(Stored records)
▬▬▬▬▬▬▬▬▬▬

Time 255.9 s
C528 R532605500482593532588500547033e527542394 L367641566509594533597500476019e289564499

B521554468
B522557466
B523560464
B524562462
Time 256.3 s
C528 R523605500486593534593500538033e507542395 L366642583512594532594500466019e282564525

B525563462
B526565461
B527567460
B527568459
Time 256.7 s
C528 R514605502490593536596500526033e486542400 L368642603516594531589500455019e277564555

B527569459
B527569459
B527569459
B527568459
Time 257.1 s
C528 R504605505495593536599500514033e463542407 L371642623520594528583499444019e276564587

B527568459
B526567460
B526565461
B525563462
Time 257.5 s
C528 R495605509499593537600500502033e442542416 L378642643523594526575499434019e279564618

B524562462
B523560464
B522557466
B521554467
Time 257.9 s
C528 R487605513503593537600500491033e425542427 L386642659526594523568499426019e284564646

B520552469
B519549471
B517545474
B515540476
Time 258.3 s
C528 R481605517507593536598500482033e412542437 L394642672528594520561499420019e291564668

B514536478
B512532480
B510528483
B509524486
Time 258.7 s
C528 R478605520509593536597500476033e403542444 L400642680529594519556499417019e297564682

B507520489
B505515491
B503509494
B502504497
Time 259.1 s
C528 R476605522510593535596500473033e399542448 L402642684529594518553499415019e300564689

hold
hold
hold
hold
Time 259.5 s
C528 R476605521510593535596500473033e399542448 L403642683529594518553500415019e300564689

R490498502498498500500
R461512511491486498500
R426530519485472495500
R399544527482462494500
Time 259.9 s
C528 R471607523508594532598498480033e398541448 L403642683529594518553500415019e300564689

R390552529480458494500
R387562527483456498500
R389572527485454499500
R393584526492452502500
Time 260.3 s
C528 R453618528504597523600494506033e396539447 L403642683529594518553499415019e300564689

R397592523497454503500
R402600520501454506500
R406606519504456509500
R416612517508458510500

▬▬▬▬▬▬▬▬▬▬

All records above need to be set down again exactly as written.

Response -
Time 255.9 s
C528 R532605500482593532588500547033e527542394 L367641566509594533597500476019e289564499

B521554468
B522557466
B523560464
B524562462
Time 256.3 s
C528 R523605500486593534593500538033e507542395 L366642583512594532594500466019e282564525

B525563462
B526565461
B527567460
B527568459
Time 256.7 s
C528 R514605502490593536596500526033e486542400 L368642603516594531589500455019e277564555

B527569459
B527569459
B527569459
B527568459
Time 257.1 s
C528 R504605505495593536599500514033e463542407 L371642623520594528583499444019e276564587

B527568459
B526567460
B526565461
B525563462
Time 257.5 s
C528 R495605509499593537600500502033e442542416 L378642643523594526575499434019e279564618

B524562462
B523560464
B522557466
B521554467
Time 257.9 s
C528 R487605513503593537600500491033e425542427 L386642659526594523568499426019e284564646

B520552469
B519549471
B517545474
B515540476
Time 258.3 s
C528 R481605517507593536598500482033e412542437 L394642672528594520561499420019e291564668

B514536478
B512532480
B510528483
B509524486
Time 258.7 s
C528 R478605520509593536597500476033e403542444 L400642680529594519556499417019e297564682

B507520489
B505515491
B503509494
B502504497
Time 259.1 s
C528 R476605522510593535596500473033e399542448 L402642684529594518553499415019e300564689

hold
hold
hold
hold
Time 259.5 s
C528 R476605521510593535596500473033e399542448 L403642683529594518553500415019e300564689

R490498502498498500500
R461512511491486498500
R426530519485472495500
R399544527482462494500
Time 259.9 s
C528 R471607523508594532598498480033e398541448 L403642683529594518553500415019e300564689

R390552529480458494500
R387562527483456498500
R389572527485454499500
R393584526492452502500
Time 260.3 s
C528 R453618528504597523600494506033e396539447 L403642683529594518553499415019e300564689

R397592523497454503500
R402600520501454506500
R406606519504456509500
R416612517508458510500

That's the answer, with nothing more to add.